The execution plan generator needs to use table statistics to generate the most effective query execution plan to improve query performance. After data is imported, you are advised to run the ANALYZE statement to update table statistics. The statistics are stored in the PG_STATISTIC system catalog.

Analyzing a Table

ANALYZE supports row-store, column-store, HDFS, and OBS tables in ORC or CARBONDATA format. ANALYZE can also collect statistics about specified columns of a local table.

Do ANALYZE to the product_info table.

ANALYZE product_info;

Automatically Analyzing a Table

GaussDB(DWS) provides automatic table analysis for the following two scenarios.

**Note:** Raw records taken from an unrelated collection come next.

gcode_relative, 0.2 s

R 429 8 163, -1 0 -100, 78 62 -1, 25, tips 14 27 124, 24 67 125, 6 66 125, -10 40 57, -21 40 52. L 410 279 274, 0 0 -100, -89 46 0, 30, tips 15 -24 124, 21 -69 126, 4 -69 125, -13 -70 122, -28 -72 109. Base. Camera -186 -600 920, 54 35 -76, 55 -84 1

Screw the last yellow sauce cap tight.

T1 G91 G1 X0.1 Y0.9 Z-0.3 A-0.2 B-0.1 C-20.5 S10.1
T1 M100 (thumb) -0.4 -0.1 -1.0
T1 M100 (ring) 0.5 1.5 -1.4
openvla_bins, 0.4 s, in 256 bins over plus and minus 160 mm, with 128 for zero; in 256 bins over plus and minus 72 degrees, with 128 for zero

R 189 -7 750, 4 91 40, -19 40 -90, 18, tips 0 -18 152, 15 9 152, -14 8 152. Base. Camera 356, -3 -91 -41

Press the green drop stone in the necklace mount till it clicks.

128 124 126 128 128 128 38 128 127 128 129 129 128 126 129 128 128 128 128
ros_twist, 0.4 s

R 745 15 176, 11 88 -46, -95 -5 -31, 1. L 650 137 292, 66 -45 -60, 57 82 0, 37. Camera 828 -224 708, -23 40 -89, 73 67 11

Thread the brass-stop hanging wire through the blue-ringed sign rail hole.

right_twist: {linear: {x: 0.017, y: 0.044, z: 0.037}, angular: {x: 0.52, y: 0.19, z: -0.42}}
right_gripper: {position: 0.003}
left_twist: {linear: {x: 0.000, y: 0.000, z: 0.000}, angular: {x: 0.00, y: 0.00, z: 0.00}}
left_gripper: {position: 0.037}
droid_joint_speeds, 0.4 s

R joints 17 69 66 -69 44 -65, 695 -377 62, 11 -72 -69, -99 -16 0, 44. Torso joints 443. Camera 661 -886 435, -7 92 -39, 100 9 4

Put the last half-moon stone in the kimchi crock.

  • If ANALYZE is triggered because a query contains a table that has no statistics or a table whose amount of data modification reaches the threshold, and the execution plan does not use Fast Query Shipping (FQS), the GUC parameter autoanalyze is used to control the automatic collection of table statistics. In this case, a better execution plan is generated based on the collected statistics.

  • If autovacuum is set to on, the system periodically starts the autovacuum thread and automatically collects statistics on the tables whose amount of data modification reaches the threshold for triggering ANALYZE in the background.

    Table 1 Automatically Analyzing a Table

    Trigger Mode

    Trigger Condition

    Scaling Frequency

    Control Parameter

    Remarks

    Synchronization

    Statistics are completely missing.

    At each query execution

    autoanalyze

    Statistics are cleared when the primary table is truncated.

    Synchronization

    The amount of modified data reaches the ANALYZE threshold.

    At each query execution

    autoanalyze

    ANALYZE is triggered before the optimal plan is determined.

    Asynchronization

    The amount of modified data reaches the ANALYZE threshold.

    Autovacuum thread polling check

    autovacuum_mode, autovacuum_naptime

    The lock times out in 2 seconds, and the execution times out in 5 minutes.

Important

  • The autoanalyze function supports only the default sampling mode and not the percentage sampling mode.

  • The autoanalyze function does not collect multi-column statistics, which only supports percentage sampling.

  • AUTOANALYZE is triggered because a query contains a table that has no statistics or a table whose amount of data modification reaches the threshold. In this case, AUTOANALYZE cannot be triggered for foreign tables or temporary tables with the ON COMMIT [DELETE ROWS | DROP] option.

  • If the amount of data modification reaches the threshold for triggering ANALYZE, the amount of data modification exceeds autovacuum_analyze_threshold + autovacuum_analyze_scale_factor * reltuples. reltuples indicates the estimated number of rows in the table recorded in pg_class.

  • The autoanalyze function triggered by a scheduled autovacuum thread supports only row-store and column-store tables. It does not support foreign tables, HDFS tables, OBS foreign tables, temporary tables, unlogged tables, or toast tables.

  • When ANALYZE is triggered during a query, a level-4 lock is added to all partitions in the partitioned table. The lock is released only after the transaction containing the query is committed. The level-4 lock does not block adding, deletion, modification, and query operations, but blocks partition modification operations such as TRUNCATE. You can set object_mtime_record_mode to disable_partition to release the partition locks in advance.

  • The autovacuum function also depends on the following two GUC parameters in addition to autovacuum:

    • track_counts must be set to on to enable statistics collection about the database.

    • autovacuum_max_workers must be set to a value greater than 0 to specify the maximum number of concurrent autovacuum threads.